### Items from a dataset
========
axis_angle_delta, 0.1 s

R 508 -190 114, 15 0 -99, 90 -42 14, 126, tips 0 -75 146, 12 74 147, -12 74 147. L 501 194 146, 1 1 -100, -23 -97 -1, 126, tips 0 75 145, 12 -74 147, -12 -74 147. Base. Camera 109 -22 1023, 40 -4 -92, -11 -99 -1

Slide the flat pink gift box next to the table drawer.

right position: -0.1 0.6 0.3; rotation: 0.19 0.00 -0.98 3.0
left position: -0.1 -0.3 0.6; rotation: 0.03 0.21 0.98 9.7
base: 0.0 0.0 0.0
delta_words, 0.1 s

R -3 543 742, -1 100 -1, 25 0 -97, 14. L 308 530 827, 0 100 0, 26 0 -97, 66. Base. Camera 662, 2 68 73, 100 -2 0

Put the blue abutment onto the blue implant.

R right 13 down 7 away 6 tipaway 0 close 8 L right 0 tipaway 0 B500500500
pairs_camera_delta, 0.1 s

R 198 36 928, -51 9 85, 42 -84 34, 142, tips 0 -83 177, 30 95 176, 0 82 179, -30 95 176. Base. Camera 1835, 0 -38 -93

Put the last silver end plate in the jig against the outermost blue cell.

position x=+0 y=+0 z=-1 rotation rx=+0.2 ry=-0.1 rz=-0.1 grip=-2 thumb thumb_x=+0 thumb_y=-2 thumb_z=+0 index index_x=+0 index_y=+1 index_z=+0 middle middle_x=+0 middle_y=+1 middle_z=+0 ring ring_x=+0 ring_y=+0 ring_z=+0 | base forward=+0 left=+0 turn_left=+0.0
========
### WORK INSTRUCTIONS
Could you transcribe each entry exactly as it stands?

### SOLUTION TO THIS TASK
axis_angle_delta, 0.1 s

R 508 -190 114, 15 0 -99, 90 -42 14, 126, tips 0 -75 146, 12 74 147, -12 74 147. L 501 194 146, 1 1 -100, -23 -97 -1, 126, tips 0 75 145, 12 -74 147, -12 -74 147. Base. Camera 109 -22 1023, 40 -4 -92, -11 -99 -1

Slide the flat pink gift box next to the table drawer.

right position: -0.1 0.6 0.3; rotation: 0.19 0.00 -0.98 3.0
left position: -0.1 -0.3 0.6; rotation: 0.03 0.21 0.98 9.7
base: 0.0 0.0 0.0
delta_words, 0.1 s

R -3 543 742, -1 100 -1, 25 0 -97, 14. L 308 530 827, 0 100 0, 26 0 -97, 66. Base. Camera 662, 2 68 73, 100 -2 0

Put the blue abutment onto the blue implant.

R right 13 down 7 away 6 tipaway 0 close 8 L right 0 tipaway 0 B500500500
pairs_camera_delta, 0.1 s

R 198 36 928, -51 9 85, 42 -84 34, 142, tips 0 -83 177, 30 95 176, 0 82 179, -30 95 176. Base. Camera 1835, 0 -38 -93

Put the last silver end plate in the jig against the outermost blue cell.

position x=+0 y=+0 z=-1 rotation rx=+0.2 ry=-0.1 rz=-0.1 grip=-2 thumb thumb_x=+0 thumb_y=-2 thumb_z=+0 index index_x=+0 index_y=+1 index_z=+0 middle middle_x=+0 middle_y=+1 middle_z=+0 ring ring_x=+0 ring_y=+0 ring_z=+0 | base forward=+0 left=+0 turn_left=+0.0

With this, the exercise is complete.